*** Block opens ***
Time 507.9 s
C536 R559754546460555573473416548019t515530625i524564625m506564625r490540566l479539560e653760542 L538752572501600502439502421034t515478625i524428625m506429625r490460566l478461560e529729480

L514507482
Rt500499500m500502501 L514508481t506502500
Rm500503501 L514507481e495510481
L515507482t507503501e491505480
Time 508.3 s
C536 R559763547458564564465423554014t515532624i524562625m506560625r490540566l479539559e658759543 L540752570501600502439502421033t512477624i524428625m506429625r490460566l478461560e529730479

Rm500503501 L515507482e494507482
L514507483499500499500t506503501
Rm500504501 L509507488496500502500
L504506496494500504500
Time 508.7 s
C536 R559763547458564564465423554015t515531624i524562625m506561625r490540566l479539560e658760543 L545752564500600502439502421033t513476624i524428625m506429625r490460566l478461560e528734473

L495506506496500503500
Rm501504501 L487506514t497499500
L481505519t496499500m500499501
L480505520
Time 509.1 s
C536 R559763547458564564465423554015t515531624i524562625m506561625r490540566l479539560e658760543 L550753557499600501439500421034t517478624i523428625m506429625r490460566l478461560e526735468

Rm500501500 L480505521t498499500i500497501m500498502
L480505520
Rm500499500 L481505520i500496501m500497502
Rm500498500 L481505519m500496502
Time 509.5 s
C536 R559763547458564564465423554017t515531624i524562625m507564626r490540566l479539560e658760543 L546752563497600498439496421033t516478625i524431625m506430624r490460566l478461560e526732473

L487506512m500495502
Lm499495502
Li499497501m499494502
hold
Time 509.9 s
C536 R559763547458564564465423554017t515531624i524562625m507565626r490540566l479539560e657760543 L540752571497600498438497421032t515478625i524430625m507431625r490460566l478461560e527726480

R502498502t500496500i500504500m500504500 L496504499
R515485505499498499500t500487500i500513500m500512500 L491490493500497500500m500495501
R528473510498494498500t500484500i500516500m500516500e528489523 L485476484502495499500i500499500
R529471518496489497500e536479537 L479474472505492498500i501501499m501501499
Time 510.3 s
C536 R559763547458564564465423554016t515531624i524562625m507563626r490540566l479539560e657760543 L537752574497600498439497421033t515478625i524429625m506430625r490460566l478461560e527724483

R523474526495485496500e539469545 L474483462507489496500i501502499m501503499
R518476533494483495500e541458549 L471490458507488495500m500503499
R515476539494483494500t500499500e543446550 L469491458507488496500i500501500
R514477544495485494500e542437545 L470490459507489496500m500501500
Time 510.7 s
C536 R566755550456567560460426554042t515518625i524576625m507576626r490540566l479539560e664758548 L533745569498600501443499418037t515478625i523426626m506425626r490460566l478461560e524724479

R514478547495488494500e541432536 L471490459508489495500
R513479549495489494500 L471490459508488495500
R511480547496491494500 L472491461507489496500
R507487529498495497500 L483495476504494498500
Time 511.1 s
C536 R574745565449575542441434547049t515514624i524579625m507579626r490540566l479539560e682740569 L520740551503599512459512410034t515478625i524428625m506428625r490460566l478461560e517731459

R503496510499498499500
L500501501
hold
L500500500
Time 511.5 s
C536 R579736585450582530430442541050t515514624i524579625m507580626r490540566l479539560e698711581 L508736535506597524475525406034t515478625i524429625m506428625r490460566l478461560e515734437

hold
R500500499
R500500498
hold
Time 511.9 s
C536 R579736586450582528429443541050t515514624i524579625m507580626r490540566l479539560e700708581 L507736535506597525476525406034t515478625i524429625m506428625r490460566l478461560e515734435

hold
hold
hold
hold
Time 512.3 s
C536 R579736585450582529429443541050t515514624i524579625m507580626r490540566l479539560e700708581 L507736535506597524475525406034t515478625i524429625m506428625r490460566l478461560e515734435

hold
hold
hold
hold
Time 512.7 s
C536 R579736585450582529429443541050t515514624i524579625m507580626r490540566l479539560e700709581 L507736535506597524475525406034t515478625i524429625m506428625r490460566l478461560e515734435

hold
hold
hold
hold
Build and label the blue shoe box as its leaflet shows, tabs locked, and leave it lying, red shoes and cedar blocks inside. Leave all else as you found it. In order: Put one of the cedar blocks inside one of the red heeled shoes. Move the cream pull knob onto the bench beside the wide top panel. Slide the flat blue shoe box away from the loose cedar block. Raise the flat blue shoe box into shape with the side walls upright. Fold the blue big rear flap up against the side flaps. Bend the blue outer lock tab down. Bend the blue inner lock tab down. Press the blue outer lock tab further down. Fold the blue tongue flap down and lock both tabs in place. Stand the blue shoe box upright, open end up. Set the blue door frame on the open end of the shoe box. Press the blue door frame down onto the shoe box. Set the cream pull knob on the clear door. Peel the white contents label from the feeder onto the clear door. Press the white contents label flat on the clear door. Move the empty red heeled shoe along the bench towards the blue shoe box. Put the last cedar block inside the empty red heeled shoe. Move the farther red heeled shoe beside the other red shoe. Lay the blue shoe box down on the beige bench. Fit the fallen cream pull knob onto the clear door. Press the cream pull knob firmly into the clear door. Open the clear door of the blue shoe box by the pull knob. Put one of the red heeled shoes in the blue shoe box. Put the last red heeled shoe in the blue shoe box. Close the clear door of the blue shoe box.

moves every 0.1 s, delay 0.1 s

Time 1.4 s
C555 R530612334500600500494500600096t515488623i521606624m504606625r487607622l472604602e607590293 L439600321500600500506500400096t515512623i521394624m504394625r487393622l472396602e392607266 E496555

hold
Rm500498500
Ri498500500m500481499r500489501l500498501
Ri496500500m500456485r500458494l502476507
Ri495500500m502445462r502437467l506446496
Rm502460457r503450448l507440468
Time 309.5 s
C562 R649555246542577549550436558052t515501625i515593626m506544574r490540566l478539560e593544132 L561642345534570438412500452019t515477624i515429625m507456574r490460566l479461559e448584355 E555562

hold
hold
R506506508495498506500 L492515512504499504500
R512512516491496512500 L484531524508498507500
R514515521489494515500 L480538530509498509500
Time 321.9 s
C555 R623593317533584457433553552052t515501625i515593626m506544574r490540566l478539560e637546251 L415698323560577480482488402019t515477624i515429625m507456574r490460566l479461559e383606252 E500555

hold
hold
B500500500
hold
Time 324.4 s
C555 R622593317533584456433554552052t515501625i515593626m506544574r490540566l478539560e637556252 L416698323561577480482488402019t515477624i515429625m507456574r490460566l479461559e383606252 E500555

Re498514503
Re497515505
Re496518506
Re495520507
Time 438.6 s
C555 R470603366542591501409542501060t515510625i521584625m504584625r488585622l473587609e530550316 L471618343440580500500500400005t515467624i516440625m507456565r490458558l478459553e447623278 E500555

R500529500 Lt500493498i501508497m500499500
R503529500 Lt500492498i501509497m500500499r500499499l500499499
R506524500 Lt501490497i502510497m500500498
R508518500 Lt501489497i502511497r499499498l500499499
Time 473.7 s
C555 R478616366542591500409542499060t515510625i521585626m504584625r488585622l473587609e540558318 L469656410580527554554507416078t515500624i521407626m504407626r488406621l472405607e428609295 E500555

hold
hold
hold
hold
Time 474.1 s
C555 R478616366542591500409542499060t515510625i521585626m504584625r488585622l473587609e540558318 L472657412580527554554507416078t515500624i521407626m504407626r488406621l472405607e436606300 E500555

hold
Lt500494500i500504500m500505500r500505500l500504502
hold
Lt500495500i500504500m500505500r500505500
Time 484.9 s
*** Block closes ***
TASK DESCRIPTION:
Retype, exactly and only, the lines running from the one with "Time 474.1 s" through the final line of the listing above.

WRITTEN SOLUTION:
Time 474.1 s
C555 R478616366542591500409542499060t515510625i521585626m504584625r488585622l473587609e540558318 L472657412580527554554507416078t515500624i521407626m504407626r488406621l472405607e436606300 E500555

hold
Lt500494500i500504500m500505500r500505500l500504502
hold
Lt500495500i500504500m500505500r500505500
Time 484.9 s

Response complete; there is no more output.